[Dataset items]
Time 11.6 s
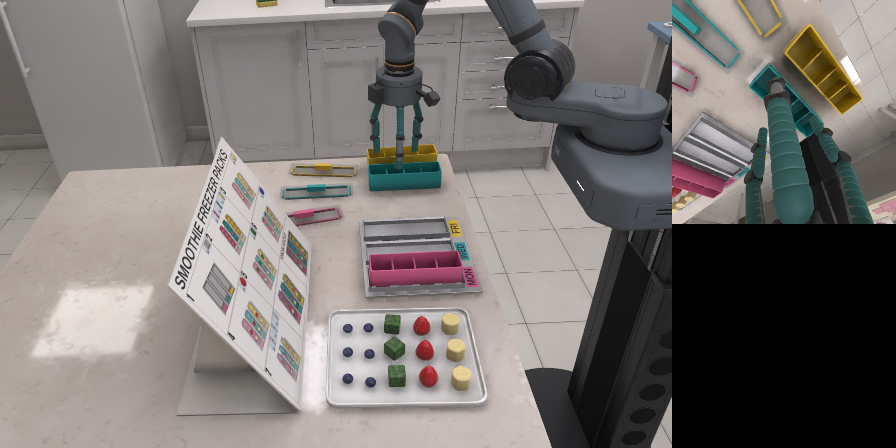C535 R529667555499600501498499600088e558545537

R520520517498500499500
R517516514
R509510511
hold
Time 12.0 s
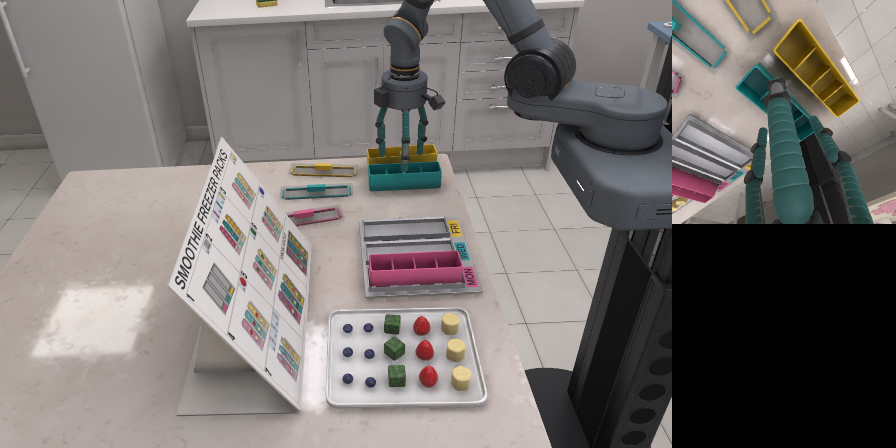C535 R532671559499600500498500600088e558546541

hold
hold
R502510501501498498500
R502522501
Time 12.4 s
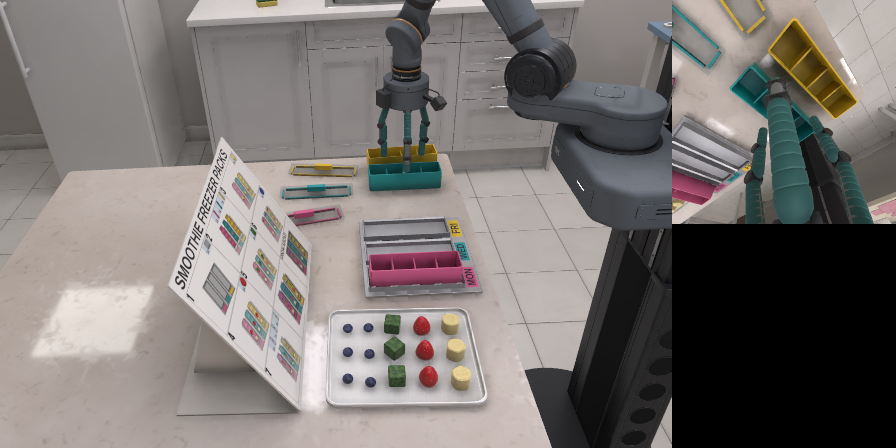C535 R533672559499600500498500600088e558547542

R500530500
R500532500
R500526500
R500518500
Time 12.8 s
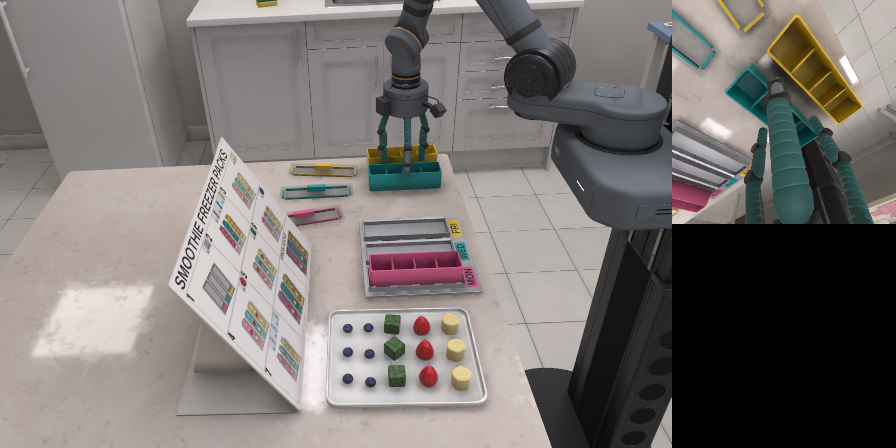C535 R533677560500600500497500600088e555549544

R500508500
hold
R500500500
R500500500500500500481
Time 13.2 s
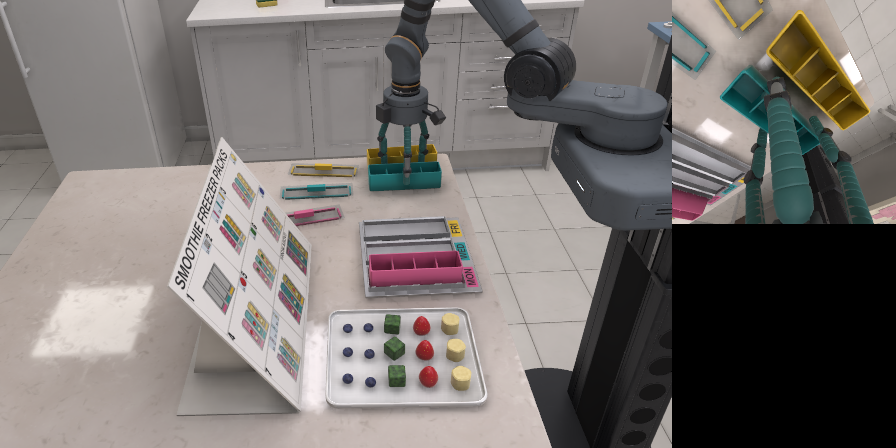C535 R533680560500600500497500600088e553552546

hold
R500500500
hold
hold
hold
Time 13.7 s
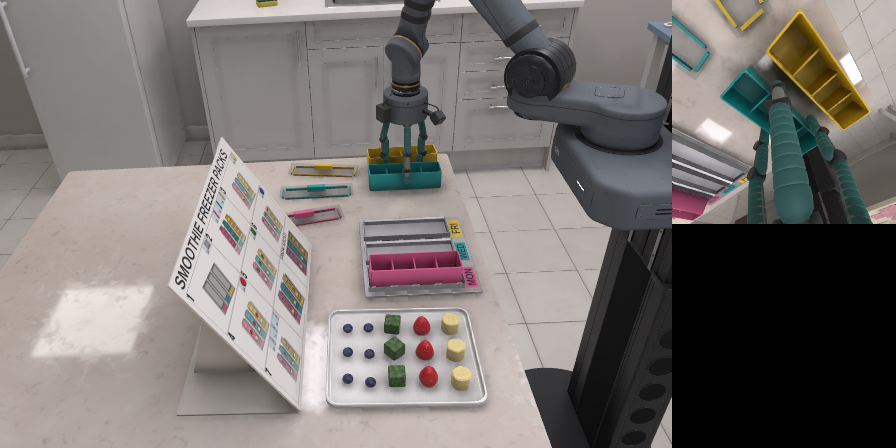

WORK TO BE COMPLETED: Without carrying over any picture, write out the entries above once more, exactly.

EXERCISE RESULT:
Time 11.6 s
C535 R529667555499600501498499600088e558545537

R520520517498500499500
R517516514
R509510511
hold
Time 12.0 s
C535 R532671559499600500498500600088e558546541

hold
hold
R502510501501498498500
R502522501
Time 12.4 s
C535 R533672559499600500498500600088e558547542

R500530500
R500532500
R500526500
R500518500
Time 12.8 s
C535 R533677560500600500497500600088e555549544

R500508500
hold
R500500500
R500500500500500500481
Time 13.2 s
C535 R533680560500600500497500600088e553552546

hold
R500500500
hold
hold
hold
Time 13.7 s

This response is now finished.